Granted yes, e-DRAM will not solve any issues regarding efficiency if coding Cell is a nightmare. But I dont' think it will be the doomsday you seem to think it will be.[/i]
 
I still find your transistor estimates far too conservative, Deadmeat.

Given what has been achieved to date, your numbers seem far lower than what they should be.
 
MfA said:
Dont expect miracles, look at the Opteron.

Look who had to help finish the design of Opteron - which is really overrated anyway... AMD isn't what I'd consider a powerhouse by any means, they should be thankful for IBM.

IBM has done studies on SOI which have tried to minimize the inherient differential between an SOI and Bulk design and the results were quite impressive. It was on 180nm IIRC, I can look for the report later if you can't find it.
 
DMGA said:
The best indicator of clockspeed/pipeline length is Xscale, which manages 1 Ghz @ 7-stage pipes. And no one has a better fab cabability than Intel does.

IBM's 750GX manages 1.1GHz on a 0.13um, 4-stage design...

DMGA said:
Nope. You just can't rev very fast with a short pipe design

Actually it's getting easier and easier these days. Process naturally makes faster switching speeds easier and with several of the more exotic technologies that are working their way more into MPUs from mixed signals, building complex, fast, short stage designs is getting easier. The main problem these days is leakage and wire delay...
 
nondescript said:
PC-Engine said:
UIUC has demonstrated a 509Ghz transistor

...and Intel and AMD has demonstrated THz transistors, however, put hundreds of millions of them on a die and they won't be running at that speed ;)

Um, the UIUC transistor is current record-holder. No, Intel and AMD do not have THz transistors. Intel is trying, as you can see here. They have designs and plans, but they have not demonstrated it.
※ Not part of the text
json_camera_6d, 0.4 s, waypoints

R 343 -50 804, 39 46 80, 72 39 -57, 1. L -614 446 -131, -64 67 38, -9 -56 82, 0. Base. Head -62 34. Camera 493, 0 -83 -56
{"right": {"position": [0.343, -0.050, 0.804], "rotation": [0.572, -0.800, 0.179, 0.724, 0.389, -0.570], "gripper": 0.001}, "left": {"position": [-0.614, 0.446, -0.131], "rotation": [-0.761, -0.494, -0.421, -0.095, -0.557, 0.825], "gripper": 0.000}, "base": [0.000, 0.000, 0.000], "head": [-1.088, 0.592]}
Your statement is false.

More info on UIUC: http://www.news.uiuc.edu/scitips/03/1106feng.html

I never said that they could make a chip out of these transistors, I was using this to show that we are far from the constraints of the laws of physics.

Were they running Linpack to get that percentage?

Probably.

AFAIK the ES's efficiency drops to 65% with realworld apps. That 86% figure is from the Linpack benchmark. I'm guess that G5 supercomputer's 58% is from Linpack also therefore running real apps would further drop that down to 20-30% efficiency.
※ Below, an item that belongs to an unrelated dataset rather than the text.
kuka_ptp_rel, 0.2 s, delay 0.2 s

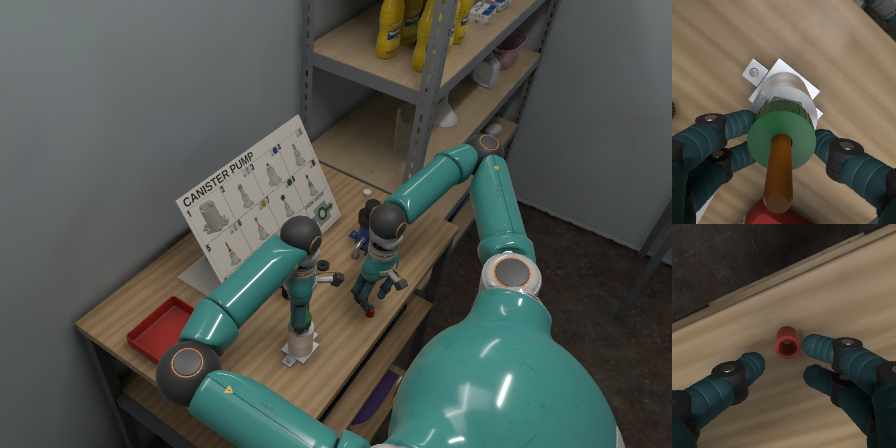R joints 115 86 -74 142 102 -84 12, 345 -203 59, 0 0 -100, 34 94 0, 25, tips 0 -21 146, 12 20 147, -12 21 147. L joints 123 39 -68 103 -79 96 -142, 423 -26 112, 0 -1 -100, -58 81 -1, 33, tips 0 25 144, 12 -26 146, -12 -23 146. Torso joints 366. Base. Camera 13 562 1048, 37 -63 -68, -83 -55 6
Link please? Or did you make this up too?

Yes I made this stuff up. I even wrote two articles about it at EETimes :LOL:

http://www.eetimes.com/story/OEG20011206S0025

...AMD revealed it has developed a CMOS-based, 15nm gate length transistor handling switching speeds of 3.33THz. Intel recently claimed to have broken the record for the world's smallest and fastest transistor, with a 15nm device that could cope with 2.63 trillion switches per second.


The system is measured at 87.5 percent efficiency, providing 35 teraflops on the Linpack benchmark, but it actually delivers from 14 to 26 teraflops at 38 to 66 percent efficiency in real-world applications, Watanabe reported. That's still far beyond efficiency ratings as low as 15 percent for many of today's supercomputers, he said.

http://www.eetimes.com/issue/mn/OEG20030825S0020

Hmm...38-66% efficiency for the clean sheet designed ES. So what efficiency are we looking at now for the off the shelf G5 supercomputer?
 
...

IBM's 750GX manages 1.1GHz on a 0.13um, 4-stage design...

1. It is a 5-stage design, not 4.
2. G3 design has been optimized and tuned for almost 8 years now.(Since PPC603 days) In other word, it is an architecture at the end of its life cycle and 1.1 Ghz is the top rating IBM could extract; the majority yields below 1 Ghz.
3. Compare 750GX to 12-stage design 970; 970 already hits 2 Ghz on same fab process, and it's still in its early life-cycle.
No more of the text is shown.